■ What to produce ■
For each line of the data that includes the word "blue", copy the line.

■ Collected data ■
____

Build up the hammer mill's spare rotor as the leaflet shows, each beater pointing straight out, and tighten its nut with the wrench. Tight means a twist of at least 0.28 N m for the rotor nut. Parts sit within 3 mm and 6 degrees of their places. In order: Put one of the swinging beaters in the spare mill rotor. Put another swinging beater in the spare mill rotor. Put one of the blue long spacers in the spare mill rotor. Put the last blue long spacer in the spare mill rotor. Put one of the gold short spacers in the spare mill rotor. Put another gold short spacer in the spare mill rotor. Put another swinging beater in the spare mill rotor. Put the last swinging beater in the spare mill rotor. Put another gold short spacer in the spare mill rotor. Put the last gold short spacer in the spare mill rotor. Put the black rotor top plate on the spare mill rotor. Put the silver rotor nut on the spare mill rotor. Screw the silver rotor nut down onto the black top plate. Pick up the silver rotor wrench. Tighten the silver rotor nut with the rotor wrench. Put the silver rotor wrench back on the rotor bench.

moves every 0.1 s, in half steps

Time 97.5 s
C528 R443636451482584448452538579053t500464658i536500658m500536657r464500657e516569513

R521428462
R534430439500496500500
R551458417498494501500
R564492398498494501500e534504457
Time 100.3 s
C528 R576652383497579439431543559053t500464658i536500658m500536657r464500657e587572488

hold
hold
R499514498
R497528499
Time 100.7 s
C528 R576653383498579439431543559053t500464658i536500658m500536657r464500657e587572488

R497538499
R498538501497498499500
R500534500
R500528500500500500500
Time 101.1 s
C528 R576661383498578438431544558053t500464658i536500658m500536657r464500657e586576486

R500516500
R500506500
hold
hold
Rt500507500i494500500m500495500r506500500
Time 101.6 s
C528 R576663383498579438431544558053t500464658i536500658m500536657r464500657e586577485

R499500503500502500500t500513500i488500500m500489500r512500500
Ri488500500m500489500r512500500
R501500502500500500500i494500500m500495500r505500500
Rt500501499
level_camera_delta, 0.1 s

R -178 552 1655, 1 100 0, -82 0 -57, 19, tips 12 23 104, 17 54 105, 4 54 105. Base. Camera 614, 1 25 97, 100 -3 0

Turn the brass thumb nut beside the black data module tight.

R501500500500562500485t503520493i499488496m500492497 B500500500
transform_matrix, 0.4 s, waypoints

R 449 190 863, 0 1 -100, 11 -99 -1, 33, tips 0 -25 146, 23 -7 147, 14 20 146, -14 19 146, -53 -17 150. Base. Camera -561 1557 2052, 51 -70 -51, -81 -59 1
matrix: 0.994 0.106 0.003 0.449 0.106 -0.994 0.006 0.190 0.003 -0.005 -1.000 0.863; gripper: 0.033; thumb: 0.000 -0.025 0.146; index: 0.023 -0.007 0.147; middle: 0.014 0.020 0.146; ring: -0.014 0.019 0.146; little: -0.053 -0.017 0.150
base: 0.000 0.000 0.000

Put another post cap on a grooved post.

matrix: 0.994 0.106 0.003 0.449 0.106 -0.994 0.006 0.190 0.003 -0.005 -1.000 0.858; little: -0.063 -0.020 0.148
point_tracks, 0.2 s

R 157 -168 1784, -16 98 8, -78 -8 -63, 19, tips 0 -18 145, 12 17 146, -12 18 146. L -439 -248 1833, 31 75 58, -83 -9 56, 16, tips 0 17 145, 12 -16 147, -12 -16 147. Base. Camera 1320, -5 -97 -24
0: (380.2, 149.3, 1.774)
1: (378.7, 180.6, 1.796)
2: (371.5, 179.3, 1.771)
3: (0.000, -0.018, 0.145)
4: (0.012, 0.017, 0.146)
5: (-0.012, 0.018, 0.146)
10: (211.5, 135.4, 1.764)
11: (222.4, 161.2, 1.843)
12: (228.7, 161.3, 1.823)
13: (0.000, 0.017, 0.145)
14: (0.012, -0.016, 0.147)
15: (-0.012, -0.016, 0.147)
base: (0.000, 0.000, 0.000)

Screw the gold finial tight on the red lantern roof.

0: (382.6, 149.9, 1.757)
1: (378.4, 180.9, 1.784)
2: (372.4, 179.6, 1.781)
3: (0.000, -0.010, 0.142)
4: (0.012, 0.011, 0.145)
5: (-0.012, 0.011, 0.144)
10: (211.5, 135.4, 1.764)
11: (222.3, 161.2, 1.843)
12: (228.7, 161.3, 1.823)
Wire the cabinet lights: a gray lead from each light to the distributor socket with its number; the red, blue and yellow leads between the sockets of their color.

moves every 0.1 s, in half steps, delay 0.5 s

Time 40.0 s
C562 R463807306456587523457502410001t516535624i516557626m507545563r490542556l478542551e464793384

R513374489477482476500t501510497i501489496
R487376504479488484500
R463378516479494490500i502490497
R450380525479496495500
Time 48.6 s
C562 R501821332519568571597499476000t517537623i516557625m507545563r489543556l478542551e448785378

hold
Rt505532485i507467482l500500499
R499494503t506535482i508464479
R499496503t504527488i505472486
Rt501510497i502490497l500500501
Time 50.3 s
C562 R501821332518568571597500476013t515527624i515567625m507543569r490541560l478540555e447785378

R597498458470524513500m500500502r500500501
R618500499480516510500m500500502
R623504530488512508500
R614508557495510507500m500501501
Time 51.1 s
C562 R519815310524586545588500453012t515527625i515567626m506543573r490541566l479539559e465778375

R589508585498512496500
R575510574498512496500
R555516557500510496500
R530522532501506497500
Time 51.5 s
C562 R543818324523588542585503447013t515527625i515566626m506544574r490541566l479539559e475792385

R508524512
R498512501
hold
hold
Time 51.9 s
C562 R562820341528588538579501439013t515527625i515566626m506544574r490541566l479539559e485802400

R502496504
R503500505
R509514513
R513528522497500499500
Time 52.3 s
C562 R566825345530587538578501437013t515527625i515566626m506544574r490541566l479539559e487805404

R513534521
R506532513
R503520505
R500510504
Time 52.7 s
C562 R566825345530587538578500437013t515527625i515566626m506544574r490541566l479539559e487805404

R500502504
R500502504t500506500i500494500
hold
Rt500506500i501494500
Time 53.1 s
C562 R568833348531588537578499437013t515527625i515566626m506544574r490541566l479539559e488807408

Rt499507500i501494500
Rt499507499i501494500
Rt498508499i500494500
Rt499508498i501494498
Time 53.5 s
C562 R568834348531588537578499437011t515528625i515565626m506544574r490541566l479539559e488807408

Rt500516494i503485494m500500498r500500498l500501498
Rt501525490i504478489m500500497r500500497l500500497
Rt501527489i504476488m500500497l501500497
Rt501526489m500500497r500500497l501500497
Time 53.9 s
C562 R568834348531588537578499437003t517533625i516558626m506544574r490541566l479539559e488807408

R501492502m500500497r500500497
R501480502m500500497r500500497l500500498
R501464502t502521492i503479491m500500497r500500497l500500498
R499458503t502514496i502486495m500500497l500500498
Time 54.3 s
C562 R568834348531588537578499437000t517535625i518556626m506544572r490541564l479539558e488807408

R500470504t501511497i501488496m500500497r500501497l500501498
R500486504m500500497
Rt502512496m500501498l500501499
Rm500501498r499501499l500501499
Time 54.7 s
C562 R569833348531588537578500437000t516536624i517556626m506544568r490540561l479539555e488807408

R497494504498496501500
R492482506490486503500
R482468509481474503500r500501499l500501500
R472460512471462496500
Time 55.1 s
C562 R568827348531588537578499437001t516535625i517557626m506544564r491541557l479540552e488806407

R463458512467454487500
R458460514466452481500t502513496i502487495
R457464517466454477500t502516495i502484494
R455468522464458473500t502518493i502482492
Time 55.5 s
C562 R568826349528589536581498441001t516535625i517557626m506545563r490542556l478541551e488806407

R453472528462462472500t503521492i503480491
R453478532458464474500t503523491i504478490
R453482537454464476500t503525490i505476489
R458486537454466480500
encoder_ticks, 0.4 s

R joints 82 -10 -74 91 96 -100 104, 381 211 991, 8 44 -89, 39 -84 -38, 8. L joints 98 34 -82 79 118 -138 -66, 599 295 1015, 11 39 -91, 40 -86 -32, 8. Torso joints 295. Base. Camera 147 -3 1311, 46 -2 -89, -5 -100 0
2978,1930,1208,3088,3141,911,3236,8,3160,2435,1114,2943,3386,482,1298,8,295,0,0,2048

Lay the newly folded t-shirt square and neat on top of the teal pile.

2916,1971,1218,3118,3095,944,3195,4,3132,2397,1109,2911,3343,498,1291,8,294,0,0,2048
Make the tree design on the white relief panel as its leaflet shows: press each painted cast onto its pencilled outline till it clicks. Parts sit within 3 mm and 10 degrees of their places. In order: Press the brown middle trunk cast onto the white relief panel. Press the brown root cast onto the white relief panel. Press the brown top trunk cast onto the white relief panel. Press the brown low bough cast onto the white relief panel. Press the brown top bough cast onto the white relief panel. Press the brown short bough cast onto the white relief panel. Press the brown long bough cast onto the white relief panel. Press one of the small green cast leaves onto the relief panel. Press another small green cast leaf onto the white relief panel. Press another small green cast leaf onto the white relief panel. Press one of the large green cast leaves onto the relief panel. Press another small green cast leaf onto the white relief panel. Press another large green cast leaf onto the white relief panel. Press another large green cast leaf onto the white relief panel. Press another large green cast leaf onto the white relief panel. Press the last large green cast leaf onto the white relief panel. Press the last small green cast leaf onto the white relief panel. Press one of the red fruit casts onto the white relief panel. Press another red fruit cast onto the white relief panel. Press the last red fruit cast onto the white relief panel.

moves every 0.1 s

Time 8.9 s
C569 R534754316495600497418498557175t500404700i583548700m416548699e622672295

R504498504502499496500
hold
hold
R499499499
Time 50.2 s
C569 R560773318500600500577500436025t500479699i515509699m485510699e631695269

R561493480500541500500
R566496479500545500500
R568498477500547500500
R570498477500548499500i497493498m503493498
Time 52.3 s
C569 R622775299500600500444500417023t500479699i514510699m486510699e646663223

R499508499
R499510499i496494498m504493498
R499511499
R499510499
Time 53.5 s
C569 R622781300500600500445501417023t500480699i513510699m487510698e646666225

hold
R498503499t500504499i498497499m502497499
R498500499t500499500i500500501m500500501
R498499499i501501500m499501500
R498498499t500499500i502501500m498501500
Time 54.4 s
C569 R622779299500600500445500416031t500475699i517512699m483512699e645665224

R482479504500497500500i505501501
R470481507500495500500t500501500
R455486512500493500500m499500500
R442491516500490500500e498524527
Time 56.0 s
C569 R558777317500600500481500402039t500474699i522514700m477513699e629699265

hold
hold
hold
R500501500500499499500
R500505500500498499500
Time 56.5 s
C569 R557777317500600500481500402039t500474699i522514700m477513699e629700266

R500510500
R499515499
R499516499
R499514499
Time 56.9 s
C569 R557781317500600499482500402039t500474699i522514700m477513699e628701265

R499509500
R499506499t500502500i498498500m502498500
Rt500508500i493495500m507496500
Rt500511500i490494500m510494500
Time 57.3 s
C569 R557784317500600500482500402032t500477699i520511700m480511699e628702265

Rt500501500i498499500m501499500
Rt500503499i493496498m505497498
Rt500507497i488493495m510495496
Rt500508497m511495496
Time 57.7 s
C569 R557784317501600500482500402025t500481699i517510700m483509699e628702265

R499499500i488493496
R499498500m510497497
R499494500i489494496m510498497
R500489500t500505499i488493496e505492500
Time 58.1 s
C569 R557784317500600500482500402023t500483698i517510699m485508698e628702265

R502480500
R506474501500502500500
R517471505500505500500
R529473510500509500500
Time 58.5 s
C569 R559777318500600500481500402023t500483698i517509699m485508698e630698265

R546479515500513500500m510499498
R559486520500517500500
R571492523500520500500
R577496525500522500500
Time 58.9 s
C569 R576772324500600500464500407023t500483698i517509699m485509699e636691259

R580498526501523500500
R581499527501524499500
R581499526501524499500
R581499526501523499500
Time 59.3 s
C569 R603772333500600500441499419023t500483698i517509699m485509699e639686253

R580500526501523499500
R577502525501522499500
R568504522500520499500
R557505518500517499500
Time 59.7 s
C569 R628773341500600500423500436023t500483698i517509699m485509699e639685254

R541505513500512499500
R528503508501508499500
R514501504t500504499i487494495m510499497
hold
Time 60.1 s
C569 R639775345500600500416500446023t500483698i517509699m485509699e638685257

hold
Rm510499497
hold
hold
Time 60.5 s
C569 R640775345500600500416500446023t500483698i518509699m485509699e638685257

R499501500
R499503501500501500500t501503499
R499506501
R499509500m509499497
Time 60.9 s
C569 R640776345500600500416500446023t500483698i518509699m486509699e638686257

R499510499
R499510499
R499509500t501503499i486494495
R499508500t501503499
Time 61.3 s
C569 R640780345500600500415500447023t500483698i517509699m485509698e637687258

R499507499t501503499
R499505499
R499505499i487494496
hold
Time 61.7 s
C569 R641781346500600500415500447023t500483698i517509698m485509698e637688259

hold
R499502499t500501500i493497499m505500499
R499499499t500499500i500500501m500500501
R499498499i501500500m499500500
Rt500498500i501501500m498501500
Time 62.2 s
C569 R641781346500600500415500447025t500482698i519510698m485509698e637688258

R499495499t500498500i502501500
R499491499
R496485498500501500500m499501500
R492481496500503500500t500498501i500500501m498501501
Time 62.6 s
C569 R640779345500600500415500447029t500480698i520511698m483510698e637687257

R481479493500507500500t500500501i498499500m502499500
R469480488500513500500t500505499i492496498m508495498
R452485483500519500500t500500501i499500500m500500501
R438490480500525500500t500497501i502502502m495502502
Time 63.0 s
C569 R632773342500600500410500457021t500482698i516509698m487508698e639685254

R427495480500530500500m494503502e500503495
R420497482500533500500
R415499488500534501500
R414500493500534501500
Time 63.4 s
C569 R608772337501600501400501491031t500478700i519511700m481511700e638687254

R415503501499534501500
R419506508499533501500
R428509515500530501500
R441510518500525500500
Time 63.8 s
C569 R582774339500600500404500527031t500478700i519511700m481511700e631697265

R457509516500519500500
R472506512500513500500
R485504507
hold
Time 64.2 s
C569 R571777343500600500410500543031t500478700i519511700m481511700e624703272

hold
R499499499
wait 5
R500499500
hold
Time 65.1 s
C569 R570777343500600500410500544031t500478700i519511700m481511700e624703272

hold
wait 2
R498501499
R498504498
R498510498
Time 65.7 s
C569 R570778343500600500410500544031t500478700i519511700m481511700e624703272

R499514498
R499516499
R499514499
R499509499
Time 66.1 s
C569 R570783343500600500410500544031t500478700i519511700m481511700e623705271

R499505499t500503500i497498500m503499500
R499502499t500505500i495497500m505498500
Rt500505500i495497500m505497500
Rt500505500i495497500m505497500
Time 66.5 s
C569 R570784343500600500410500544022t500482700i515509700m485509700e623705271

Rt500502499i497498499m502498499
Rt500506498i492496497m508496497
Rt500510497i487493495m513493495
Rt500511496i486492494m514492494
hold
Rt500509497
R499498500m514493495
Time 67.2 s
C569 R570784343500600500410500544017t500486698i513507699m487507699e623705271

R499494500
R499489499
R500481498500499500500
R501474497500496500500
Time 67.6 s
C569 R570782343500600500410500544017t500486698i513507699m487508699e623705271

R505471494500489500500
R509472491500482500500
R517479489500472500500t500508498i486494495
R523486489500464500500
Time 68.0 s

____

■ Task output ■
Build up the hammer mill's spare rotor as the leaflet shows, each beater pointing straight out, and tighten its nut with the wrench. Tight means a twist of at least 0.28 N m for the rotor nut. Parts sit within 3 mm and 6 degrees of their places. In order: Put one of the swinging beaters in the spare mill rotor. Put another swinging beater in the spare mill rotor. Put one of the blue long spacers in the spare mill rotor. Put the last blue long spacer in the spare mill rotor. Put one of the gold short spacers in the spare mill rotor. Put another gold short spacer in the spare mill rotor. Put another swinging beater in the spare mill rotor. Put the last swinging beater in the spare mill rotor. Put another gold short spacer in the spare mill rotor. Put the last gold short spacer in the spare mill rotor. Put the black rotor top plate on the spare mill rotor. Put the silver rotor nut on the spare mill rotor. Screw the silver rotor nut down onto the black top plate. Pick up the silver rotor wrench. Tighten the silver rotor nut with the rotor wrench. Put the silver rotor wrench back on the rotor bench.
Wire the cabinet lights: a gray lead from each light to the distributor socket with its number; the red, blue and yellow leads between the sockets of their color.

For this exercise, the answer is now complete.